Ahhh, ahhhh
Kurtuluş Tayiz dün çok doğru yazıyordu bence, Kürt politikacıları “Silvan baskınının” ne anlama geldiğini anlamamakta ya da anlamıyor görünmekte çok direndiler.
Yakın tarihin en büyük kırılma noktalarından birinden geçtik o gün.
Kürt politikacılarının aynı saatlerde “ya kabul edersiniz, ya kabul edersiniz” tarzı tehditkâr ifadelerle “demokratik özerkliği” ilan etmeleri değil, tam tersine süratle yatıştırıcı bir dil ve politika saptamaları gerekiyordu.
Yapmadılar.
Silvan baskını ve sonrası, Abdullah Öcalan’ın geleceğini de, barışı da mahvetti.

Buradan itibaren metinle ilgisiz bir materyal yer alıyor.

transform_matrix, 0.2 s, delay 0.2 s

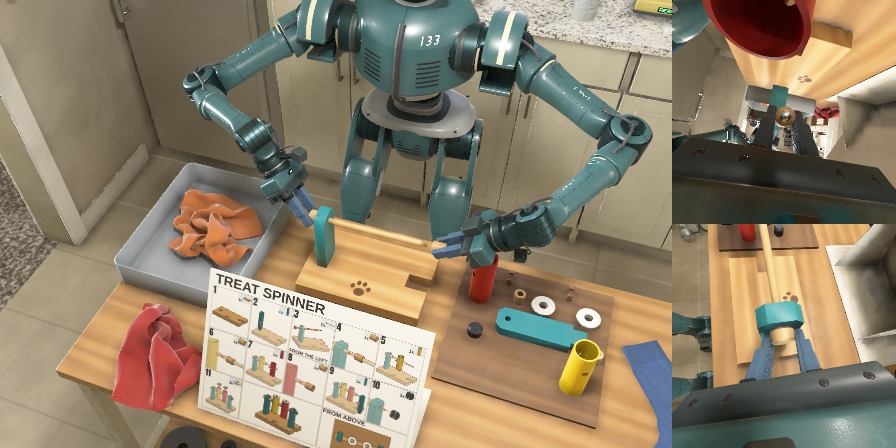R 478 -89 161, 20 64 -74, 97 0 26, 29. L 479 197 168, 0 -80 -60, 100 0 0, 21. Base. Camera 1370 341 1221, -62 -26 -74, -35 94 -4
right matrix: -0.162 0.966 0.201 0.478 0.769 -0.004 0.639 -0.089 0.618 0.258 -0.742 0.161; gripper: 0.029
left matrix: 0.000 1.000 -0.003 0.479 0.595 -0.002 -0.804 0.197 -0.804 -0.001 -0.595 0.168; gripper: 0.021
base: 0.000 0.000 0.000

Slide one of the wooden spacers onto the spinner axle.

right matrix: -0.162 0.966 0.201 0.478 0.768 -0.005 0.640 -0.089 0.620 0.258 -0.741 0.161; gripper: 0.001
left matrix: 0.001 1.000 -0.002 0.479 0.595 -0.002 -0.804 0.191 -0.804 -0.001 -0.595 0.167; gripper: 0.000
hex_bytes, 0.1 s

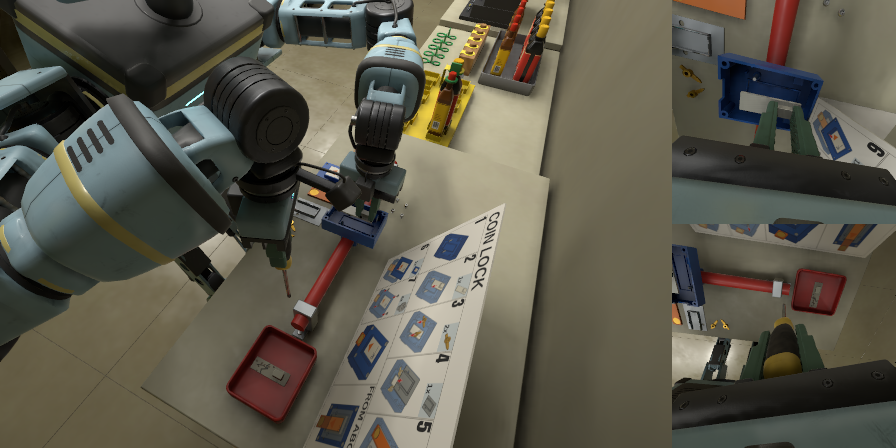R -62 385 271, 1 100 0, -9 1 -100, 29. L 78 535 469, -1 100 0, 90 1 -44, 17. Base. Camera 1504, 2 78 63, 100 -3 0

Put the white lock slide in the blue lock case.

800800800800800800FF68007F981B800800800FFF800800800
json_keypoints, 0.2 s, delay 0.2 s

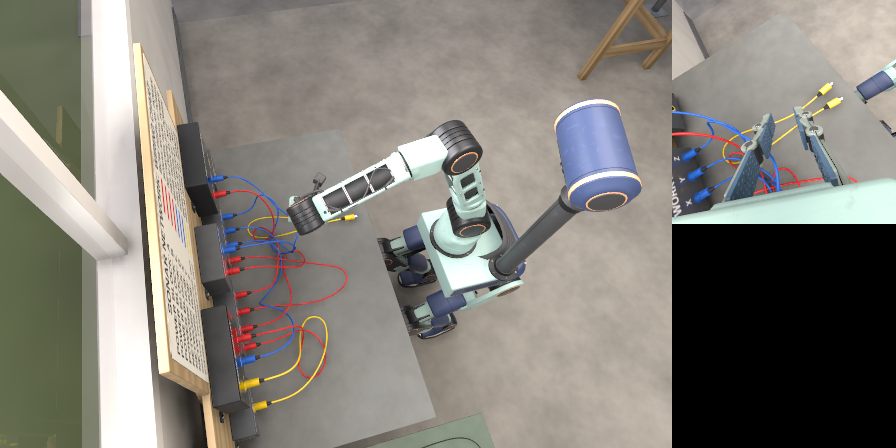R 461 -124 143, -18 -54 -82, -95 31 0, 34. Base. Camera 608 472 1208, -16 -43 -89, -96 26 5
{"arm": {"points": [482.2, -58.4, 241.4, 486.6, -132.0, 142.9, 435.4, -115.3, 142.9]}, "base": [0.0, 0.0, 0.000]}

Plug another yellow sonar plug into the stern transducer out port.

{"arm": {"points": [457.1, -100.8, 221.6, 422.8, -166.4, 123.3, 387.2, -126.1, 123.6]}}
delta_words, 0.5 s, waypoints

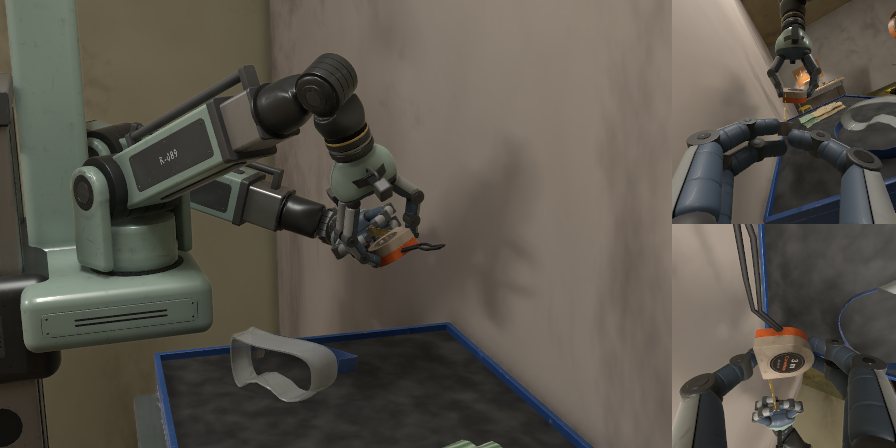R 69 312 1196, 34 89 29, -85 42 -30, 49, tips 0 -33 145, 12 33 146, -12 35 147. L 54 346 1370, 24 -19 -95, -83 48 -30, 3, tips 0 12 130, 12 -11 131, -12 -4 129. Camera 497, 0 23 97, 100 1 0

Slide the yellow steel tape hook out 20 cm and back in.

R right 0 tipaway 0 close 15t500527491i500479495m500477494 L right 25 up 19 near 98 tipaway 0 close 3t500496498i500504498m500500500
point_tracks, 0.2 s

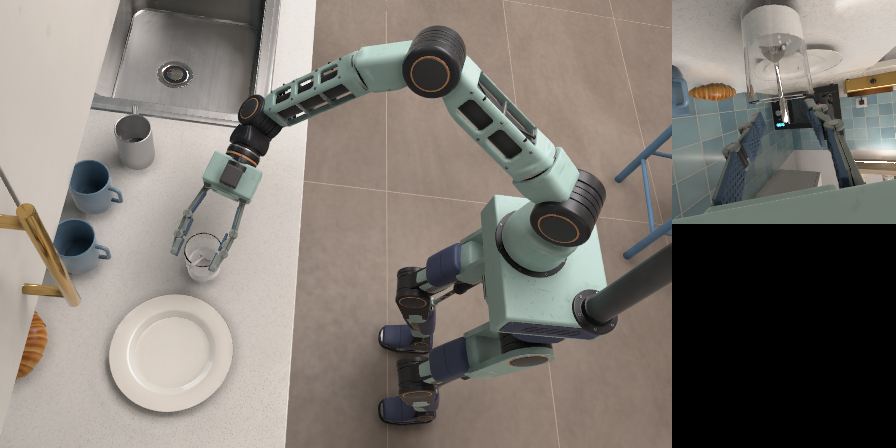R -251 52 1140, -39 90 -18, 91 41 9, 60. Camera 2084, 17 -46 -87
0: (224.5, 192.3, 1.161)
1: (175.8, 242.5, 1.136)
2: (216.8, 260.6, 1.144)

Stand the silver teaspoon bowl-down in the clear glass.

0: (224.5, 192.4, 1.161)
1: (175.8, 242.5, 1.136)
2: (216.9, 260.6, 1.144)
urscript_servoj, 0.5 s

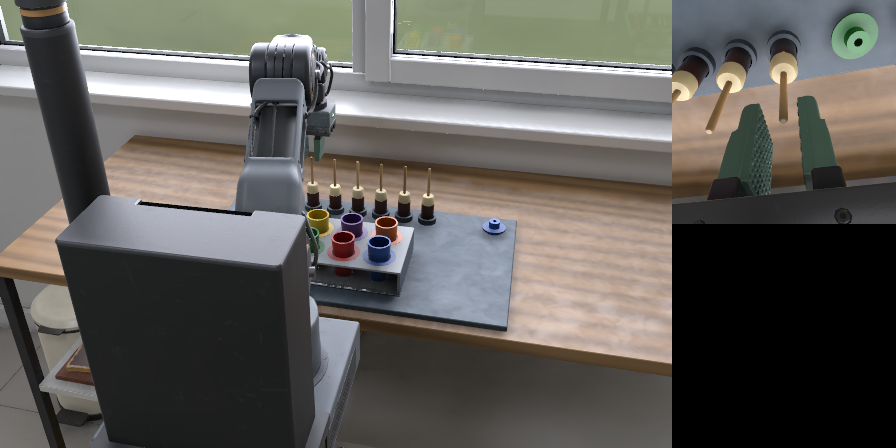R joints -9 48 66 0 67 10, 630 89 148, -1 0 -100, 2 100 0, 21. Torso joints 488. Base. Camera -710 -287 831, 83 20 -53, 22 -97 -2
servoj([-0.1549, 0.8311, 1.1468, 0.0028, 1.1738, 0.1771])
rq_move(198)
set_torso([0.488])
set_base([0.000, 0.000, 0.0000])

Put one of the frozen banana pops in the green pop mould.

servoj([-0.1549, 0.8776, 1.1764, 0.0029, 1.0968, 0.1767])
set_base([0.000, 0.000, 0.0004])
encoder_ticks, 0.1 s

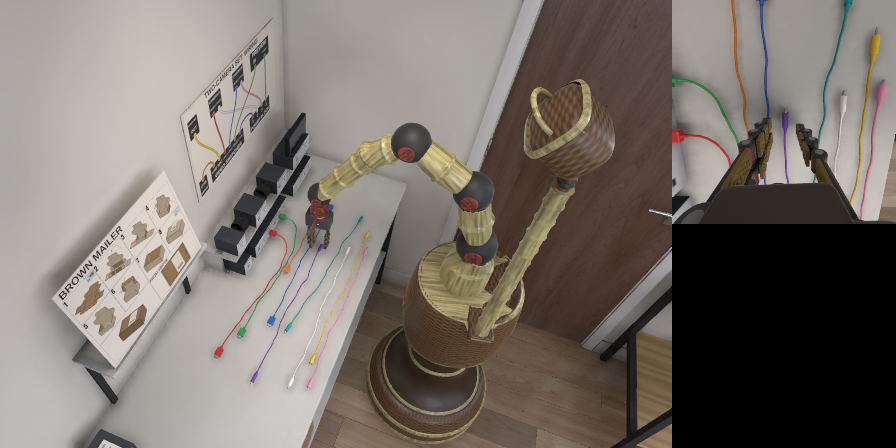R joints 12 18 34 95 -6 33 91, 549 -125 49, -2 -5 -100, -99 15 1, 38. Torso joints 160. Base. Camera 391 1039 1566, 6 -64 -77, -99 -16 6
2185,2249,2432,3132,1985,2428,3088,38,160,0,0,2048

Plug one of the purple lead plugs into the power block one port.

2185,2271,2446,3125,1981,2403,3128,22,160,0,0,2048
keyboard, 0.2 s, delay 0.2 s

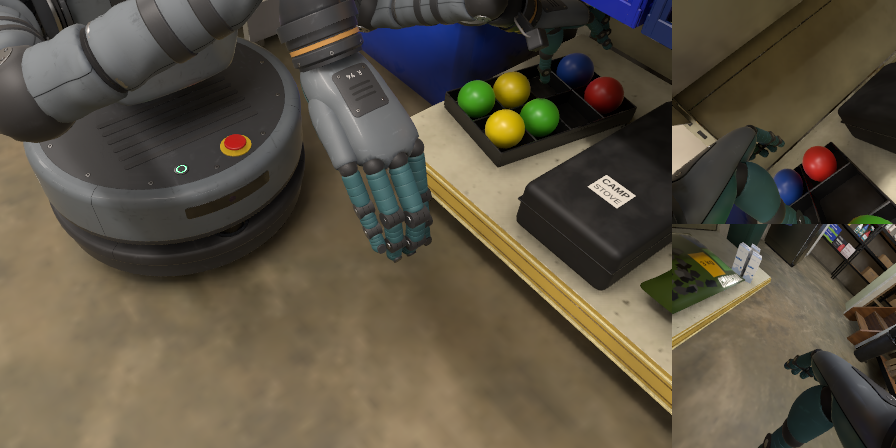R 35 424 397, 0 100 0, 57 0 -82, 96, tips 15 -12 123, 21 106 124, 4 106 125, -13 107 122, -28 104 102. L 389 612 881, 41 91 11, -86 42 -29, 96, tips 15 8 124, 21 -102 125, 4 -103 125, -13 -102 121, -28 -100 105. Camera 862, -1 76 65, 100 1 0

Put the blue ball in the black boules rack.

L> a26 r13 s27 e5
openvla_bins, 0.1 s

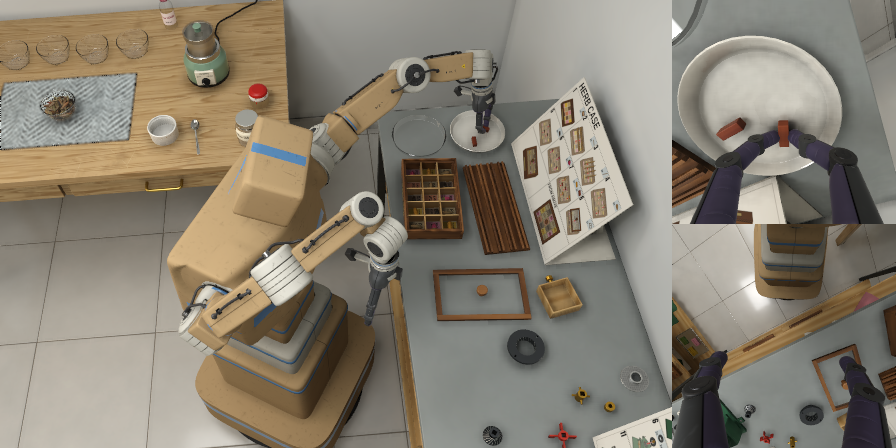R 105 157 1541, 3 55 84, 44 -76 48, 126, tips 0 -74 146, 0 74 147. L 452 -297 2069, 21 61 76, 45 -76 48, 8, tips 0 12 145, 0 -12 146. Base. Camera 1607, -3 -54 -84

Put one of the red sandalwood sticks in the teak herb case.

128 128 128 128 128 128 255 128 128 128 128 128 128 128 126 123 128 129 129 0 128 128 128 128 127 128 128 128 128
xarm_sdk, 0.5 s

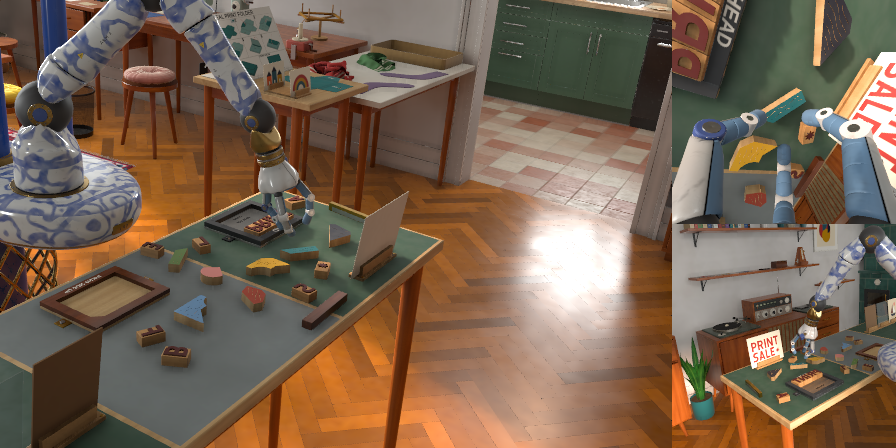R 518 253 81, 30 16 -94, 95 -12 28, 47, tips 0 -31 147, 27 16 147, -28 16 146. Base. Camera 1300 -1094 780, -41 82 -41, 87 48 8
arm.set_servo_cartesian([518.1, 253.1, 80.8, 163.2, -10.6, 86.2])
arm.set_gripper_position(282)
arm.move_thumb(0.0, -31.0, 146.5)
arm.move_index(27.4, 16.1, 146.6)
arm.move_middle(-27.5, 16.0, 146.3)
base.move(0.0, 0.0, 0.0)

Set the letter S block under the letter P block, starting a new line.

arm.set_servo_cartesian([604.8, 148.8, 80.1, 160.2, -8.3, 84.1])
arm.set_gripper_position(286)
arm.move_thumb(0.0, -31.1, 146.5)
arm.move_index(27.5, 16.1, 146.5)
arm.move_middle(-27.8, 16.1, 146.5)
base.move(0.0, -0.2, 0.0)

Hâlbuki karşımızdaki tabloyu görmek çok da zor değildi.
Başbakan Erdoğan ve AKP hükümeti, Kürt politikasında bir çözüm üretmek istiyor ama bunu bir türlü beceremiyordu.
Çözüm için cesur ve yaratıcı bir formül koyamadılar ortaya.
Bunun üzerine bütün ümitlerini Öcalan’la “müzakerelere” bağladılar.
Bu yaklaşım, belki PKK hareketi başladığından bu yana en büyük “gücü” verdi Apo’ya, zaten o da “Kürt tarihinin en büyük anlaşmasını imzalamaya hazırlandıklarını” söyleyerek durumun farkında olduğunu ortaya koydu.
Apo’yla sürdürülen müzakerelerin ayrıntılarını bilmiyorum ama bugün manşetteki yazısını okuyacağınız Emre Uslu, “Apo’nun ev hapsine çıkması” konusunda da anlaşmaya varıldığını yazıyor.
Zaten de “ev hapsi” konusu gündeme gelmiş, televizyonlarda da tartışılmaya başlamıştı.
Öcalan’ın ev hapsine çıkması Kürt politikasının muhteşem bir kazanımı ve barışın yolunu açan bir Kürt Mandela’sının doğumu olacaktı.